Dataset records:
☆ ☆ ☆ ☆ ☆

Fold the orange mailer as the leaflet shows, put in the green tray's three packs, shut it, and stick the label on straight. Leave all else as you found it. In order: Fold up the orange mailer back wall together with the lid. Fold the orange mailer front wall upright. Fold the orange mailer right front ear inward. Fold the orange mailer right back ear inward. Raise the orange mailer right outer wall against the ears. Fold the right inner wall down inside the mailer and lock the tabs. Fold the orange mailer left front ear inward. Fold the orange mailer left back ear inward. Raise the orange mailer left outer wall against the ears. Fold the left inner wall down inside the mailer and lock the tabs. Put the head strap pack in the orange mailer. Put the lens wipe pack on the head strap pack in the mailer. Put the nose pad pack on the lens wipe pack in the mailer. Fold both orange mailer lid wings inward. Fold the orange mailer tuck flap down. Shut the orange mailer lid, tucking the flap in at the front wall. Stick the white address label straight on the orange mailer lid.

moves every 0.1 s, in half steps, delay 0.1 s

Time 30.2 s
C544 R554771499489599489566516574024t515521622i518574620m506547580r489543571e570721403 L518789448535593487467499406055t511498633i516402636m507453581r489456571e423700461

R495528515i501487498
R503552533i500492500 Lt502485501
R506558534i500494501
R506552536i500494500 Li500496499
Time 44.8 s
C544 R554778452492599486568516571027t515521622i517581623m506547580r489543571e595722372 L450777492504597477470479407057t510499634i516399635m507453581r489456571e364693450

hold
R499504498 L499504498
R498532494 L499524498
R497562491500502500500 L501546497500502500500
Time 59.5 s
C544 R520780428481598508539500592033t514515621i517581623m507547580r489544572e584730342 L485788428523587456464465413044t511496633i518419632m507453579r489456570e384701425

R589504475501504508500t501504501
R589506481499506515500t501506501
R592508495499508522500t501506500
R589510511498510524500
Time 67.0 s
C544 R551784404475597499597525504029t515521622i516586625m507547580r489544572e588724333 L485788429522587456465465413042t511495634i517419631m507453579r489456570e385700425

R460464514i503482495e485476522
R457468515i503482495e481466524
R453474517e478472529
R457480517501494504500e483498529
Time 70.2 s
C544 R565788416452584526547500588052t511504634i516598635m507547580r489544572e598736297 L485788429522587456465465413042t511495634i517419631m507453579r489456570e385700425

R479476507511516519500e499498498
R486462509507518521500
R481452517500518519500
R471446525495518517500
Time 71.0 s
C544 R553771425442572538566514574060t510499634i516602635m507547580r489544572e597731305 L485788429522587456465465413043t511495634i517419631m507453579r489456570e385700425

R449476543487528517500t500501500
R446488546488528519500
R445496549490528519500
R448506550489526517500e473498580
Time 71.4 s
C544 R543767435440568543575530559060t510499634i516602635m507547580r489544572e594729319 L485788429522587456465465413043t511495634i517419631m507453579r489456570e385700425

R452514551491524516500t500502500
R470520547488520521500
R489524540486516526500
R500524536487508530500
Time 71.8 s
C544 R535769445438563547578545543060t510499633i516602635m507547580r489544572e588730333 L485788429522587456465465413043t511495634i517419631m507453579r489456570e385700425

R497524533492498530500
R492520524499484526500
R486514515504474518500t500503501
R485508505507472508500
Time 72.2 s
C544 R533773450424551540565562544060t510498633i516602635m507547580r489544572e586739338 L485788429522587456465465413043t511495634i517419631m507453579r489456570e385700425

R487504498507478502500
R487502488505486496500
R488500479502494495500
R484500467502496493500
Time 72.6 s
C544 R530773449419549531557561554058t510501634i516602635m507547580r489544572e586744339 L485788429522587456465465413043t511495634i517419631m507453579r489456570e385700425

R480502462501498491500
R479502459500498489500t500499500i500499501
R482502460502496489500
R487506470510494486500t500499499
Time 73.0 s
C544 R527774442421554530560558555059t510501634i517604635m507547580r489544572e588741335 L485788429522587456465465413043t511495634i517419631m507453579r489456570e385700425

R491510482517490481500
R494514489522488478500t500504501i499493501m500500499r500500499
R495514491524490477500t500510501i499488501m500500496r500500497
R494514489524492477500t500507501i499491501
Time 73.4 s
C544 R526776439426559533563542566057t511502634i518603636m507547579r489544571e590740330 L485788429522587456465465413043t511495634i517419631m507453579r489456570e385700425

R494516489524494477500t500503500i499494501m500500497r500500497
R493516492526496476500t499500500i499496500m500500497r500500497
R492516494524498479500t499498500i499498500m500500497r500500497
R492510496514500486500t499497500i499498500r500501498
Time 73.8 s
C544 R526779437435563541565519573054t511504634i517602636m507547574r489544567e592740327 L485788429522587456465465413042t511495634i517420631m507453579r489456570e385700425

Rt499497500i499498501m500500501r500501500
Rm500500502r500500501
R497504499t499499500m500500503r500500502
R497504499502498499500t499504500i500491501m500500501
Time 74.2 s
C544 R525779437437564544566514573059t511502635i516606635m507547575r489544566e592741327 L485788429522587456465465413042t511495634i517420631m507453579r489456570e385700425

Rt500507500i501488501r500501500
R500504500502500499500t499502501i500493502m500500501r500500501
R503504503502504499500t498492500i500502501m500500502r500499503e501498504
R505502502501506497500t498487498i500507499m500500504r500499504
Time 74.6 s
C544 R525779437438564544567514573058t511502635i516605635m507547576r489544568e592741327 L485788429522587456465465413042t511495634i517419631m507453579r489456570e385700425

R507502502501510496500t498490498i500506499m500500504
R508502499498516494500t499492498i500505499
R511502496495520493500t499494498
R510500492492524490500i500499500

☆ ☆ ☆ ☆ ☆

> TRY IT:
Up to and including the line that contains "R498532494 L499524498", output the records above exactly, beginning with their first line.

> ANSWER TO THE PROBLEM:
Fold the orange mailer as the leaflet shows, put in the green tray's three packs, shut it, and stick the label on straight. Leave all else as you found it. In order: Fold up the orange mailer back wall together with the lid. Fold the orange mailer front wall upright. Fold the orange mailer right front ear inward. Fold the orange mailer right back ear inward. Raise the orange mailer right outer wall against the ears. Fold the right inner wall down inside the mailer and lock the tabs. Fold the orange mailer left front ear inward. Fold the orange mailer left back ear inward. Raise the orange mailer left outer wall against the ears. Fold the left inner wall down inside the mailer and lock the tabs. Put the head strap pack in the orange mailer. Put the lens wipe pack on the head strap pack in the mailer. Put the nose pad pack on the lens wipe pack in the mailer. Fold both orange mailer lid wings inward. Fold the orange mailer tuck flap down. Shut the orange mailer lid, tucking the flap in at the front wall. Stick the white address label straight on the orange mailer lid.

moves every 0.1 s, in half steps, delay 0.1 s

Time 30.2 s
C544 R554771499489599489566516574024t515521622i518574620m506547580r489543571e570721403 L518789448535593487467499406055t511498633i516402636m507453581r489456571e423700461

R495528515i501487498
R503552533i500492500 Lt502485501
R506558534i500494501
R506552536i500494500 Li500496499
Time 44.8 s
C544 R554778452492599486568516571027t515521622i517581623m506547580r489543571e595722372 L450777492504597477470479407057t510499634i516399635m507453581r489456571e364693450

hold
R499504498 L499504498
R498532494 L499524498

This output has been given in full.